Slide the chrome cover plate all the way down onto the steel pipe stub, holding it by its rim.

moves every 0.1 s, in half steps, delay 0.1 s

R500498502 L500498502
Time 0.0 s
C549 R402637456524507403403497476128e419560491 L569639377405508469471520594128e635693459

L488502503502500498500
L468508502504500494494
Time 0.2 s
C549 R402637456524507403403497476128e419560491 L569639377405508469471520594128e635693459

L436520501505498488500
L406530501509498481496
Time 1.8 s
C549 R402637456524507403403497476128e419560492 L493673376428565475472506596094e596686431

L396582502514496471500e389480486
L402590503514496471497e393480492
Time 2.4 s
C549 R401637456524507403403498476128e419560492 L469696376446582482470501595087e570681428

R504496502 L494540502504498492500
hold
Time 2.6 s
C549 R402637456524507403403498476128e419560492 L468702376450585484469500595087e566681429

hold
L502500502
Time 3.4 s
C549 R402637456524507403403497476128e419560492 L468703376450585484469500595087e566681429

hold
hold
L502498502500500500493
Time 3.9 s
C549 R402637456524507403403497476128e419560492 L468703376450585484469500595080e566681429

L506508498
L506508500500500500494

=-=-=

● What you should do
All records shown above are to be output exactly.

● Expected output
Slide the chrome cover plate all the way down onto the steel pipe stub, holding it by its rim.

moves every 0.1 s, in half steps, delay 0.1 s

R500498502 L500498502
Time 0.0 s
C549 R402637456524507403403497476128e419560491 L569639377405508469471520594128e635693459

L488502503502500498500
L468508502504500494494
Time 0.2 s
C549 R402637456524507403403497476128e419560491 L569639377405508469471520594128e635693459

L436520501505498488500
L406530501509498481496
Time 1.8 s
C549 R402637456524507403403497476128e419560492 L493673376428565475472506596094e596686431

L396582502514496471500e389480486
L402590503514496471497e393480492
Time 2.4 s
C549 R401637456524507403403498476128e419560492 L469696376446582482470501595087e570681428

R504496502 L494540502504498492500
hold
Time 2.6 s
C549 R402637456524507403403498476128e419560492 L468702376450585484469500595087e566681429

hold
L502500502
Time 3.4 s
C549 R402637456524507403403497476128e419560492 L468703376450585484469500595087e566681429

hold
hold
L502498502500500500493
Time 3.9 s
C549 R402637456524507403403497476128e419560492 L468703376450585484469500595080e566681429

L506508498
L506508500500500500494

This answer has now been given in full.